When an agency requests that offerors provide past performance references, the agency ordinarily is not precluded from considering outside past performance information.
In a recent bid protest decision, the GAO confirmed that an agency’s past performance evaluation may include information outside the past performance references submitted by the offeror–and the agency can use any negative past performance information to downgrade the offeror’s score.
The GAO’s decision in Fattani Offset Printers, B-415308 (Nov. 20, 2017) involved a USAID solicitation for printing services. The solicitation called for award to be made on a “best value” basis. In its evaluation, the agency was to consider several factors and subfactors, including past performance. The solicitation asked offerors to provide at least five past performance references.
Fattani Offset Printers submitted a proposal. Fattani’s proposal included five past performance reference letters. All five reference letters gave Fattani positive reviews.

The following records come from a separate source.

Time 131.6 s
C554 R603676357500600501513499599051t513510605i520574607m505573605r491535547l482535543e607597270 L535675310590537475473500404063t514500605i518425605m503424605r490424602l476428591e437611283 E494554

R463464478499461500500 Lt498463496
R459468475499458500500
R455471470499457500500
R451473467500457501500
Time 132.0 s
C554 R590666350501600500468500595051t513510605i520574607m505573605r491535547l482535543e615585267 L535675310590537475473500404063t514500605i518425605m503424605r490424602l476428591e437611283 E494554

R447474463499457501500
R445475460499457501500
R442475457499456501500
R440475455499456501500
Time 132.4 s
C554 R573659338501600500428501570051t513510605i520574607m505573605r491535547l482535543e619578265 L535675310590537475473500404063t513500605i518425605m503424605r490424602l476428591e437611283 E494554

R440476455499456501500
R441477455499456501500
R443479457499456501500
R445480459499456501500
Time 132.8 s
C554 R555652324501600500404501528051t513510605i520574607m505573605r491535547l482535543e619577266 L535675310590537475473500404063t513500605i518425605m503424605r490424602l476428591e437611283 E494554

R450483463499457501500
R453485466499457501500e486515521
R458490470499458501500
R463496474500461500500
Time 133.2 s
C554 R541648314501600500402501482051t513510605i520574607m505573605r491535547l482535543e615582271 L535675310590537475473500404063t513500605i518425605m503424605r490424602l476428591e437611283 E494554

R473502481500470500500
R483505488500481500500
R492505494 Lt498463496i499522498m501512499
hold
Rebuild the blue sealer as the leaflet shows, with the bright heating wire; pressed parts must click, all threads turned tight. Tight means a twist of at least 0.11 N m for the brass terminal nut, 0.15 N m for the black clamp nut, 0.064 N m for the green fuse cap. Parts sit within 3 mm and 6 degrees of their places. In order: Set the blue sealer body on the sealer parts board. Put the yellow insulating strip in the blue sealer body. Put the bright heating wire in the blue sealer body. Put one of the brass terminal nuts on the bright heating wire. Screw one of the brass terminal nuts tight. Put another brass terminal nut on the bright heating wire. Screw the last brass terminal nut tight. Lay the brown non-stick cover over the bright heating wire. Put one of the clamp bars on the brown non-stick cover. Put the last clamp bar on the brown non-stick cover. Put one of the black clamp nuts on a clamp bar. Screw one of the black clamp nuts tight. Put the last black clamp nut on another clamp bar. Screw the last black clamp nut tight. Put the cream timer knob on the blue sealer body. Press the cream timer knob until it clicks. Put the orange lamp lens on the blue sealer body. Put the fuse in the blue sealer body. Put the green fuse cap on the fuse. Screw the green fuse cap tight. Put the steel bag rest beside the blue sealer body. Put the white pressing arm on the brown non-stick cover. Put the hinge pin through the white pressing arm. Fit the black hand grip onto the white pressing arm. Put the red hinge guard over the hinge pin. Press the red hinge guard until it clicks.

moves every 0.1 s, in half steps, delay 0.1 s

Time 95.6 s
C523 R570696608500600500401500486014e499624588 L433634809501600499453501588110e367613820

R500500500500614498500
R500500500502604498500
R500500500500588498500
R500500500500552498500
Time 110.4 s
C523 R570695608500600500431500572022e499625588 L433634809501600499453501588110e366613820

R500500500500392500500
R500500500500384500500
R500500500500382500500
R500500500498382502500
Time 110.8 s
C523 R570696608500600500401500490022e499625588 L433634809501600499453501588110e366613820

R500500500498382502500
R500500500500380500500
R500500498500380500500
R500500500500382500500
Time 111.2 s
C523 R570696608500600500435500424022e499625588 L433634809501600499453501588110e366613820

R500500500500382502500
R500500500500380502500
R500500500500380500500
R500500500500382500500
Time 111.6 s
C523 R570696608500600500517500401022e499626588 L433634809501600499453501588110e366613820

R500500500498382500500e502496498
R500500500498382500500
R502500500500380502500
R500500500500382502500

In its evaluation, USAID reviewed Fattani’s five letters, and contacted three of those references. USAID also contacted references outside of the five Fattani had provided. Some of those sources gave Fattani negative reviews. Based partly on this concern, USAID gave Fattani only 5 out of a possible fifteen points for past performance. USAID awarded the contract to a competitor at a higher price.
Fattani filed a GAO bid protest, raising several issues. Among its allegations, Fattani contended that it was improper for the agency to contact additional past performance references because the solicitation did not expressly allow it.
The GAO disagreed. “Contrary to Fattani’s view,” the GAO wrote, “an agency is generally not precluded from considering any relevant past performance information, regardless of its source.” Accordingly, “the agency acted reasonably when it solicited additional past performance references beyond those listed in Fattani’s proposal, notwithstanding the fact that the solicitation did not specify that the agency could seek alternate past performance references.”
The GAO denied the protest.
When an agency asks for past performance references, it’s a great opportunity for an offeror to put its best foot forward. But, as the Fattani Offset Printers case demonstrates, just because an agency requests references doesn’t mean that the agency can’t consider other past performance information. If the agency wishes, it ordinarily can consider past performance information from other sources, so long as that information is relevant.